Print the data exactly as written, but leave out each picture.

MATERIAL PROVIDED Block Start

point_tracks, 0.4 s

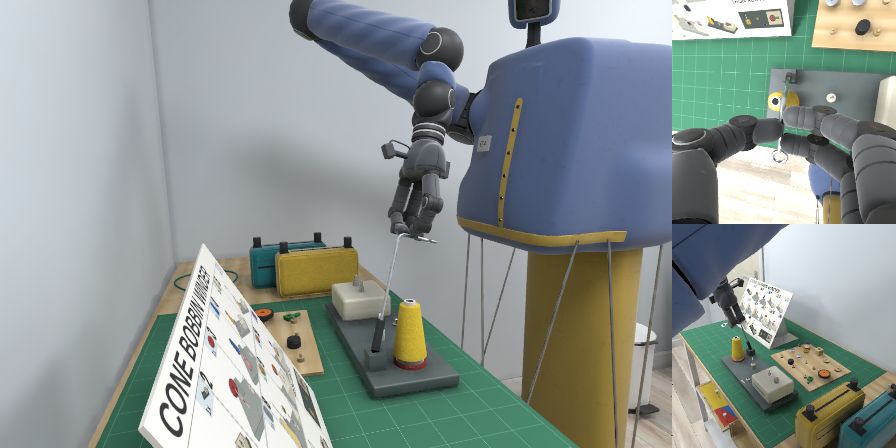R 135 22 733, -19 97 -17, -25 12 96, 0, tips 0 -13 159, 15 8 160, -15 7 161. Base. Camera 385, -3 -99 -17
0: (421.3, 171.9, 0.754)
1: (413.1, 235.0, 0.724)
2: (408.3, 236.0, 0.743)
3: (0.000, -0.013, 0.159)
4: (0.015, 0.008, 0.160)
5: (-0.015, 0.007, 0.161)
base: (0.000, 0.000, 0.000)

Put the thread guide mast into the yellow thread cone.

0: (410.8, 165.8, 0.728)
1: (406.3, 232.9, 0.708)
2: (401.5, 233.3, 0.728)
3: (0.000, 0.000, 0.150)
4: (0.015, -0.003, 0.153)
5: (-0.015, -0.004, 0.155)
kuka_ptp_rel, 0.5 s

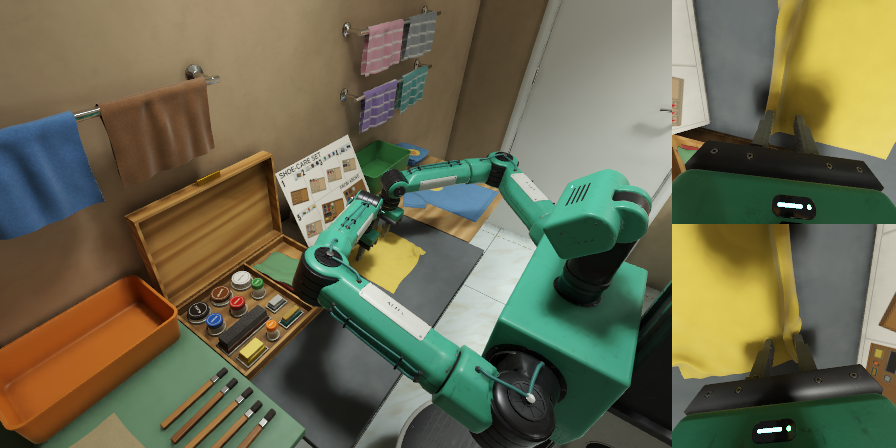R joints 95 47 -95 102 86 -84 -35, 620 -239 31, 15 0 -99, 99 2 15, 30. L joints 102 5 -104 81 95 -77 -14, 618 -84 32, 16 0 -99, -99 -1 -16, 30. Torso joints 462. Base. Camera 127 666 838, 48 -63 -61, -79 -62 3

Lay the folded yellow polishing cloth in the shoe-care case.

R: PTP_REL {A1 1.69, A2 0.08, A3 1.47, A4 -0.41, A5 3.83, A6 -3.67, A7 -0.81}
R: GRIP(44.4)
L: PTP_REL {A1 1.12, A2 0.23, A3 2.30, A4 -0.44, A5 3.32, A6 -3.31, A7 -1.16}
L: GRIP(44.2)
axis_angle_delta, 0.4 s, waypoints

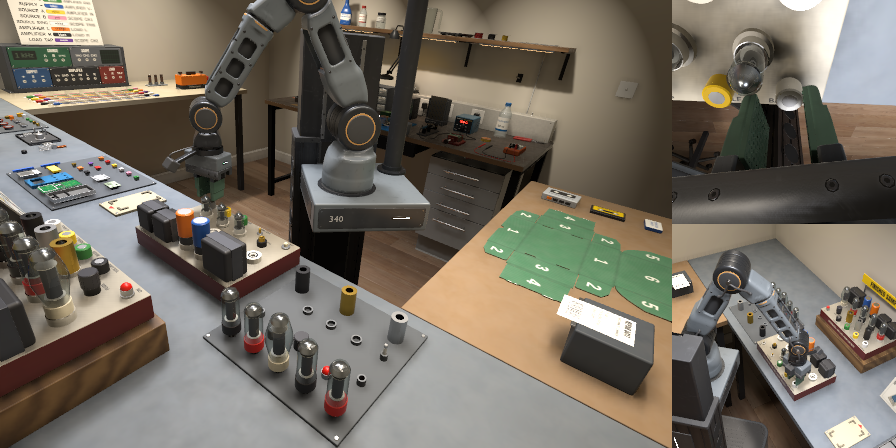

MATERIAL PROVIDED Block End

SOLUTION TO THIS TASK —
point_tracks, 0.4 s

R 135 22 733, -19 97 -17, -25 12 96, 0, tips 0 -13 159, 15 8 160, -15 7 161. Base. Camera 385, -3 -99 -17
0: (421.3, 171.9, 0.754)
1: (413.1, 235.0, 0.724)
2: (408.3, 236.0, 0.743)
3: (0.000, -0.013, 0.159)
4: (0.015, 0.008, 0.160)
5: (-0.015, 0.007, 0.161)
base: (0.000, 0.000, 0.000)

Put the thread guide mast into the yellow thread cone.

0: (410.8, 165.8, 0.728)
1: (406.3, 232.9, 0.708)
2: (401.5, 233.3, 0.728)
3: (0.000, 0.000, 0.150)
4: (0.015, -0.003, 0.153)
5: (-0.015, -0.004, 0.155)
kuka_ptp_rel, 0.5 s

R joints 95 47 -95 102 86 -84 -35, 620 -239 31, 15 0 -99, 99 2 15, 30. L joints 102 5 -104 81 95 -77 -14, 618 -84 32, 16 0 -99, -99 -1 -16, 30. Torso joints 462. Base. Camera 127 666 838, 48 -63 -61, -79 -62 3

Lay the folded yellow polishing cloth in the shoe-care case.

R: PTP_REL {A1 1.69, A2 0.08, A3 1.47, A4 -0.41, A5 3.83, A6 -3.67, A7 -0.81}
R: GRIP(44.4)
L: PTP_REL {A1 1.12, A2 0.23, A3 2.30, A4 -0.44, A5 3.32, A6 -3.31, A7 -1.16}
L: GRIP(44.2)
axis_angle_delta, 0.4 s, waypoints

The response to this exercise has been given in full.